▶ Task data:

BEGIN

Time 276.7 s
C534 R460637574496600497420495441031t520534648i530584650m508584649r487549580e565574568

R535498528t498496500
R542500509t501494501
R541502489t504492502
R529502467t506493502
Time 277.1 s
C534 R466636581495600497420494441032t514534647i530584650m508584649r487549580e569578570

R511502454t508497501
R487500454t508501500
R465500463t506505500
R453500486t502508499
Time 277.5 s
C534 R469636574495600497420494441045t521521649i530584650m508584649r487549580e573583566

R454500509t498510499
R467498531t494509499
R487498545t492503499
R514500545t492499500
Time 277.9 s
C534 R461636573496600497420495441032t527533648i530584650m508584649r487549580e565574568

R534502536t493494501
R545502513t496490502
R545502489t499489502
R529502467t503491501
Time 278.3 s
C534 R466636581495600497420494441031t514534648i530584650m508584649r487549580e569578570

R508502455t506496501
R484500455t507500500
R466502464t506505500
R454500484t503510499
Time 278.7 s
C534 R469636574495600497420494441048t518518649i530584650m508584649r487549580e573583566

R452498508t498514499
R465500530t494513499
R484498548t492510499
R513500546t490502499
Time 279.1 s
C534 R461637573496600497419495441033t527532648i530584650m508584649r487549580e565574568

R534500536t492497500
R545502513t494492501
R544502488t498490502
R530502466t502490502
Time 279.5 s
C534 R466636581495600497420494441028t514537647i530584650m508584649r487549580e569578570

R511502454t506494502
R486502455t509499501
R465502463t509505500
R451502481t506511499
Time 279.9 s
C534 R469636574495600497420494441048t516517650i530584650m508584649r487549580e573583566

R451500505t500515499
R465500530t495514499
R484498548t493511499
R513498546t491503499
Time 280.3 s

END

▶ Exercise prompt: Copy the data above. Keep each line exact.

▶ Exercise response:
Time 276.7 s
C534 R460637574496600497420495441031t520534648i530584650m508584649r487549580e565574568

R535498528t498496500
R542500509t501494501
R541502489t504492502
R529502467t506493502
Time 277.1 s
C534 R466636581495600497420494441032t514534647i530584650m508584649r487549580e569578570

R511502454t508497501
R487500454t508501500
R465500463t506505500
R453500486t502508499
Time 277.5 s
C534 R469636574495600497420494441045t521521649i530584650m508584649r487549580e573583566

R454500509t498510499
R467498531t494509499
R487498545t492503499
R514500545t492499500
Time 277.9 s
C534 R461636573496600497420495441032t527533648i530584650m508584649r487549580e565574568

R534502536t493494501
R545502513t496490502
R545502489t499489502
R529502467t503491501
Time 278.3 s
C534 R466636581495600497420494441031t514534648i530584650m508584649r487549580e569578570

R508502455t506496501
R484500455t507500500
R466502464t506505500
R454500484t503510499
Time 278.7 s
C534 R469636574495600497420494441048t518518649i530584650m508584649r487549580e573583566

R452498508t498514499
R465500530t494513499
R484498548t492510499
R513500546t490502499
Time 279.1 s
C534 R461637573496600497419495441033t527532648i530584650m508584649r487549580e565574568

R534500536t492497500
R545502513t494492501
R544502488t498490502
R530502466t502490502
Time 279.5 s
C534 R466636581495600497420494441028t514537647i530584650m508584649r487549580e569578570

R511502454t506494502
R486502455t509499501
R465502463t509505500
R451502481t506511499
Time 279.9 s
C534 R469636574495600497420494441048t516517650i530584650m508584649r487549580e573583566

R451500505t500515499
R465500530t495514499
R484498548t493511499
R513498546t491503499
Time 280.3 s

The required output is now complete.